I have a pair of servers hosting a single Magento ecommerce site with moderate traffic (60k page views per day reported from google analytics, I think about 80k reported on the server itself). The database server runs smoothly and quickly, aside from a rare occasional hiccough, but the apache server has been falling over every so often.
I have set up magento to use the recommended PHP caching (APC), as well as holding its own cache files in a 1.5 gig tmpfs (this tmpfs regularly gets pretty full, and I have a script running to clear cache files when the tmpfs is more than 80% full). I serve most imagery from amazon cloudfront. I recently set up nginx as a reverse proxy to apache (nginx also serves the static files).
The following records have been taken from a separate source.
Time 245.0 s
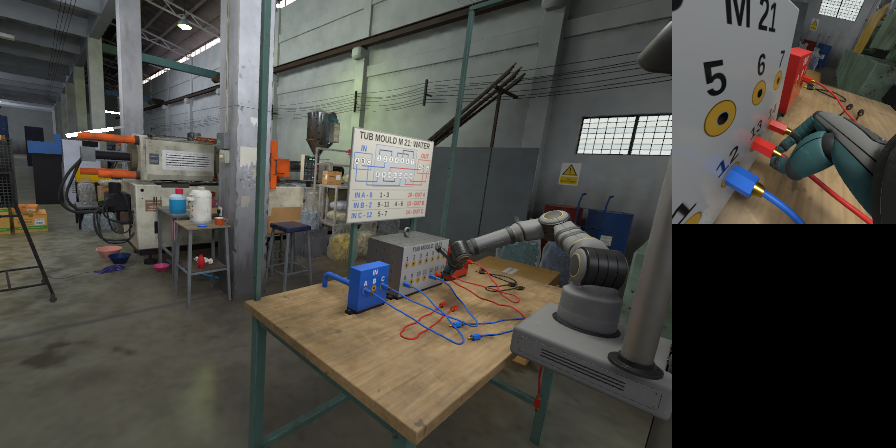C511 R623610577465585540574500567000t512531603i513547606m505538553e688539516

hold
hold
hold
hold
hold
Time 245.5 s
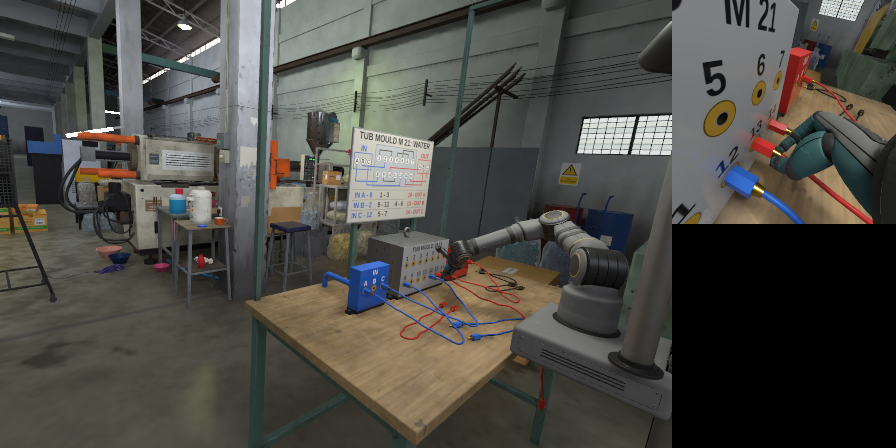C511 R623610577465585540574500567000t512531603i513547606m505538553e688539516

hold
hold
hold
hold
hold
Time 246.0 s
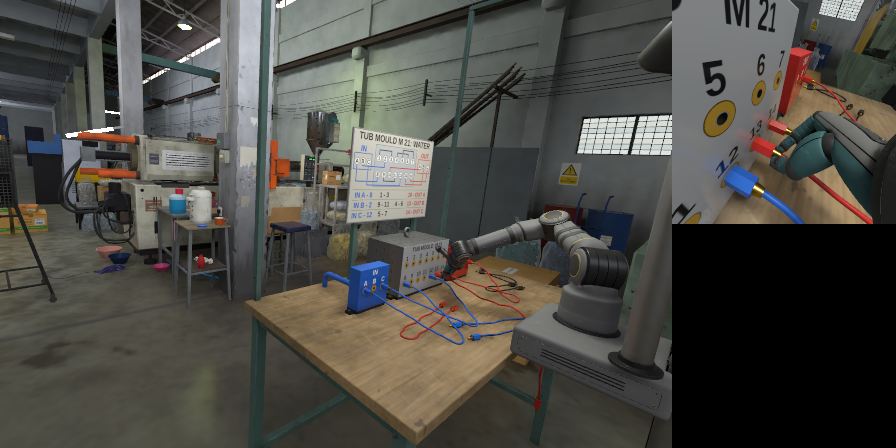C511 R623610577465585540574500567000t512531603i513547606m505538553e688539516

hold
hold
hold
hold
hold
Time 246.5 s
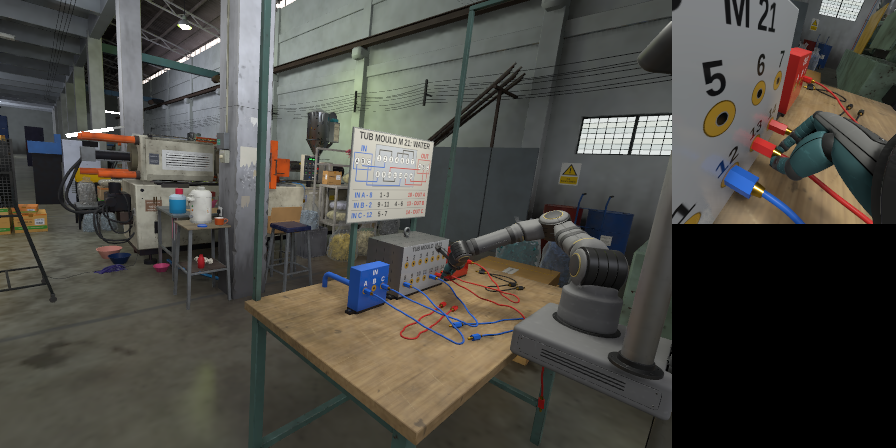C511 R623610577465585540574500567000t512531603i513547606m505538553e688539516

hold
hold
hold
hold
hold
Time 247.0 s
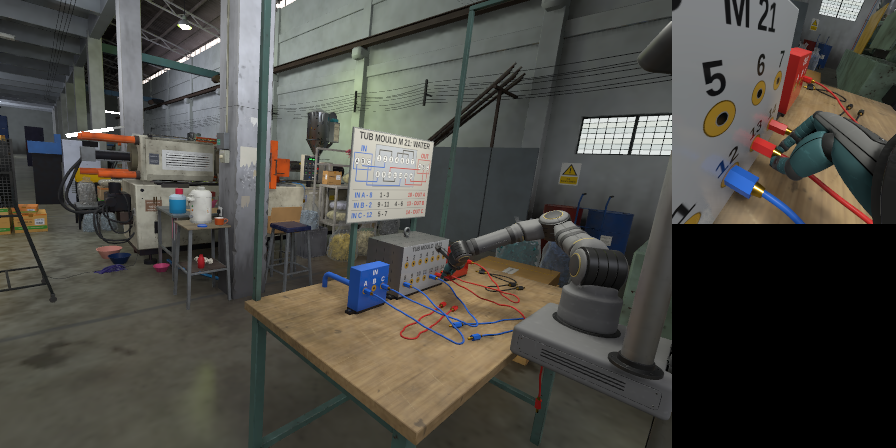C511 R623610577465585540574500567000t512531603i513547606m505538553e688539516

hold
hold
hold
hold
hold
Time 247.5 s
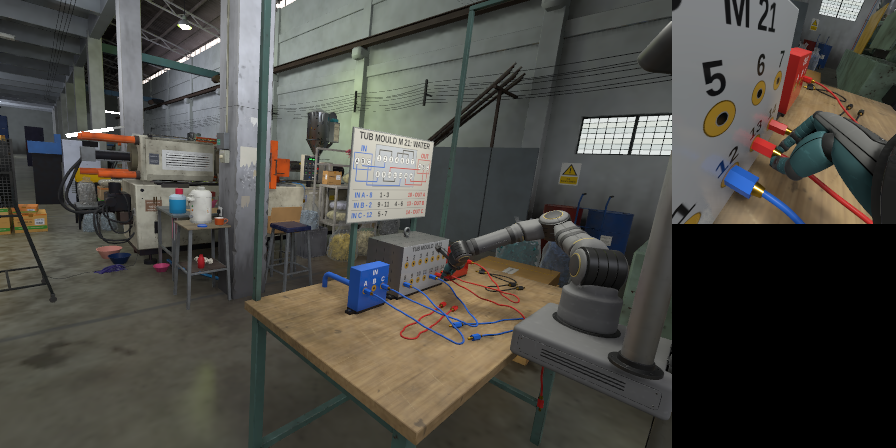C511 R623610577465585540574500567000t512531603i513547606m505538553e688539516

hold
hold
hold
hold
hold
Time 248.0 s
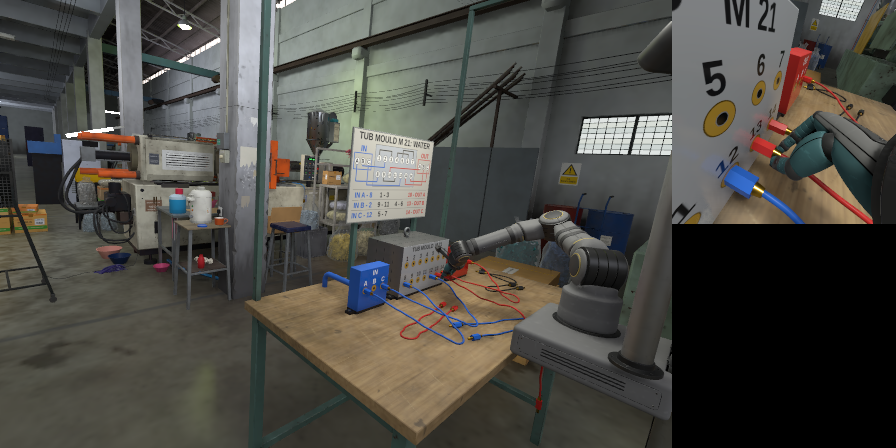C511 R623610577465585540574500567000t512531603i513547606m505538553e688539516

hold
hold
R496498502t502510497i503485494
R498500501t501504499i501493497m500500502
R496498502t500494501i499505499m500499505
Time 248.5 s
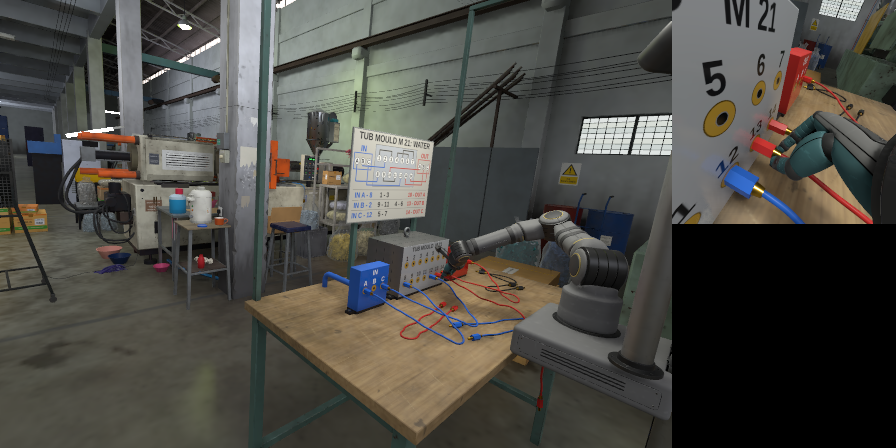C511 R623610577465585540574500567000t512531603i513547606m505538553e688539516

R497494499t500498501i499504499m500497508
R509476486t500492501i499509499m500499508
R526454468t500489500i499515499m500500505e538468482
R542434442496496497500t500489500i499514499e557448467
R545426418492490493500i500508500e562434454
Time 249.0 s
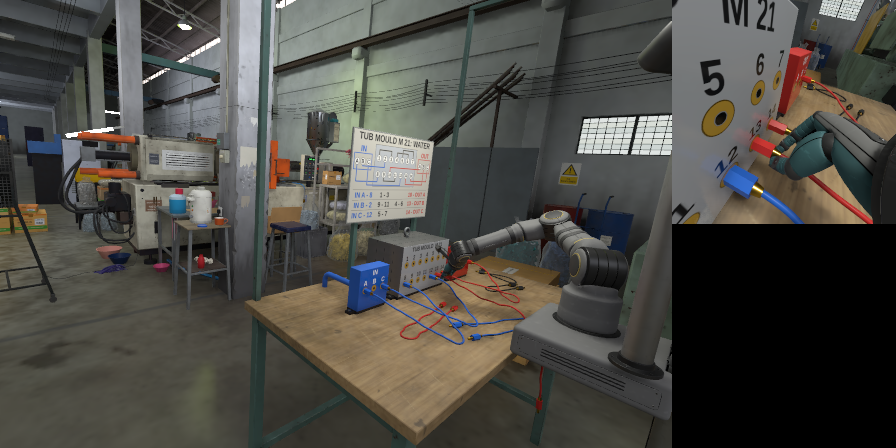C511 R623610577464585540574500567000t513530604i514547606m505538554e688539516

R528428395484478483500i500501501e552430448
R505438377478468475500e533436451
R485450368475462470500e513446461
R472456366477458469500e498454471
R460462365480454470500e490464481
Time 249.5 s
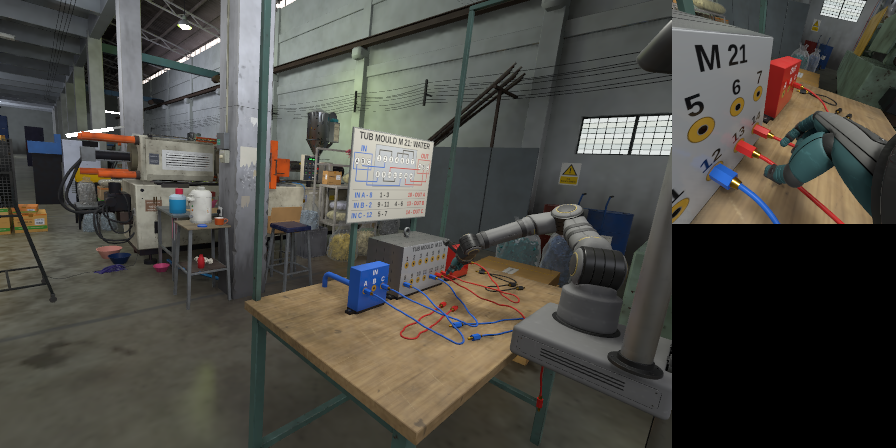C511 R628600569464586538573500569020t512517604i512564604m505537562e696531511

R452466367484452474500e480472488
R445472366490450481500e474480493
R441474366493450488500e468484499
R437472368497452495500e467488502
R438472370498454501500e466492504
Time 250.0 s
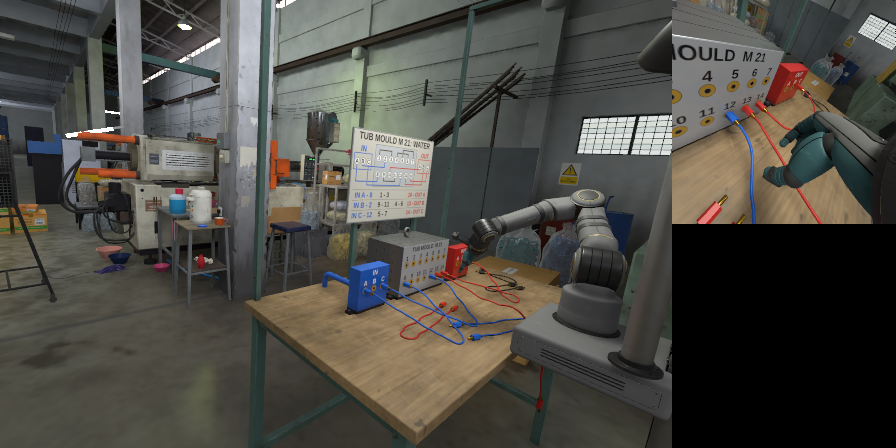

I have configured apache to the best of my ability - keepalives and hostnamelookups are off, and the prefork is configured as follows:
<IfModule prefork.c>
StartServers 50
MinSpareServers 50
MaxSpareServers 100
ServerLimit 512
MaxClients 256
MaxRequestsPerChild 400
</IfModule>
I've not turned off .htaccess files, and access logging is on. I know there are some modules I can turn off. I'm not sure what effect any of those three changes would have, if any.
The apache server is a VPS with 6 gig of RAM. As of the time of writing the server is reporting load average: 17.77, 18.27, 49.76
, but there's about 2 gig of RAM free. When it goes really bad, the load goes to 120+ and stays there - restarting apache brings the site back up and the load back down.
vmstat
is (while the server is reporting the load above), I think, showing a CPU idle value fluctuating between 0 and 70 or so. iostat
is showing an iowait value between 0 and 0.2%.
I'm a bit stuck. What little I know is telling me that the problem is that the CPU is overloaded as a result of combination of the code being run, and the number of users. But I'm not experienced enough to be certain that that is the problem. If that is the problem, I think the solutions are to either improve the code or to split the site hosting over two VPSes with a load balancer.
So, I guess my questions are:
- What else can I do to find problems or bottlenecks on the server?
- Are there any obvious changes I can make to the server config to improve this?
- Is it a good idea to set an automated system to restart apache when the load goes above a certain level?
- From the above, how likely is it that the site has outgrown the server?
Edit:
I found something weird - /var/spool/mail/root was large ... 38 gig. That sounds ... unhealthy. Could that be the problem?